同社のAさんがメールで送ってくれたのだ。
49坪の土地に、18坪の建物。
鉄道官舎から引っ越した後、55年間、世話になった土地と家であった。


18歳まで住み、その後は何度となく帰省してきた家でもある。

最後は認知症の母に代わって、解体を決断し、帰省中の短い時間のなかで一連の手続きを終わらせた。

 

建物は解体の28年前に一度、減築している。

私が実家に戻る予定が100%ないことを父が確認し、その直後、夫婦2人だけの終の棲家として、寝室のみを個室とし(それも襖で開閉自在とした)あとは全館オープンな間取りにしてしまった。

 

18坪とはいえ、坪に換算すると36畳。平屋でこれだけの大空間は、そこらの家より、ずっとおおらかに見えた。
しかし、完成後1年も経たずに父は逝去し、母の一人住まいが始まった。

 

いまの我が家から実家のある町を往復すると交通費だけでも、7、8万円。雑草や雪の処理を含めた建物の管理を近所の人たちに委ねるわけにもいかなかった。



解体を待たず、母を私の住む町、我が家へと転居させた。
認知症が進んでいた。
一日に何度も「家を空けてきたが、大丈夫だろうか」と不安そうな顔をした。


家の話になると、静かに遠慮がちに話したのは、ひょっとしたら自分はもう帰れないのではないかと探りを入れていたからかもしれない。

その杞憂は、はたして、現実になった。


北国ではお盆を過ぎると、わずか数日前までの暑さが嘘のように涼しい風が吹く。光はいっそう澄んで影が少し長くなり、その濃さを増すだろう。

 

この時期、肌を撫でる風の感触はいまも忘れてはいないが、記憶のなかの風の色は、透明ではなく、なぜか色が白く変わって見える。

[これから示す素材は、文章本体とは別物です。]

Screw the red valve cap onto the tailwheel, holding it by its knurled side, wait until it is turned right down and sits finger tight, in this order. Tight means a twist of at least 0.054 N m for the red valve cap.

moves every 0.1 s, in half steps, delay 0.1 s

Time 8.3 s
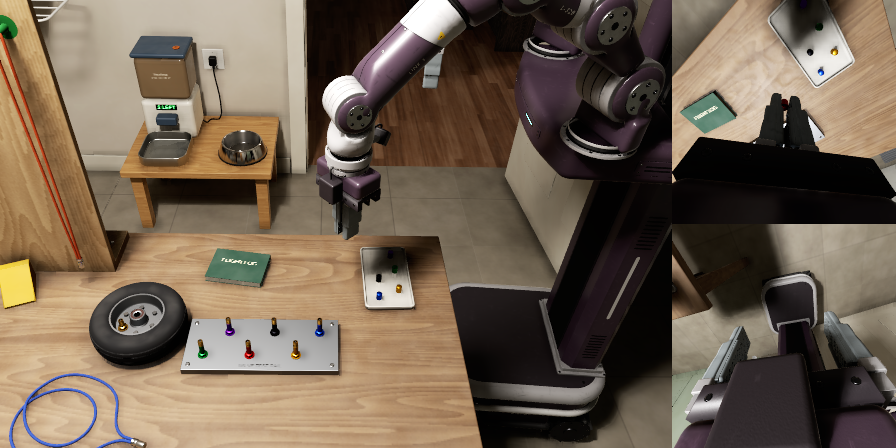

拠って立つ場所を求めて、気持ちはさまよってばかりいた。しかし、あんな更地に思いをはせる日が来るとは思いもしなかった。

 

解体後も、何度か帰ってはいる。

先祖たちはいまだ、この町の寺院に預けたまま。タクシーに乗るたび、実家の跡地まで迂回をしてみようかと迷うけれど、いまだできずにいる。


母には、生涯、写真を見せることはしなかった。最期は、コロナで面会もかなわなかったが入院前は「家、留守にしているけど、大丈夫かな」と毎日、何度も、同じことを口にした。

 

その都度「毎週、確認しているから大丈夫」とうそをついた。

そうすると、ほんのわずな時間、母は、母の顔になった。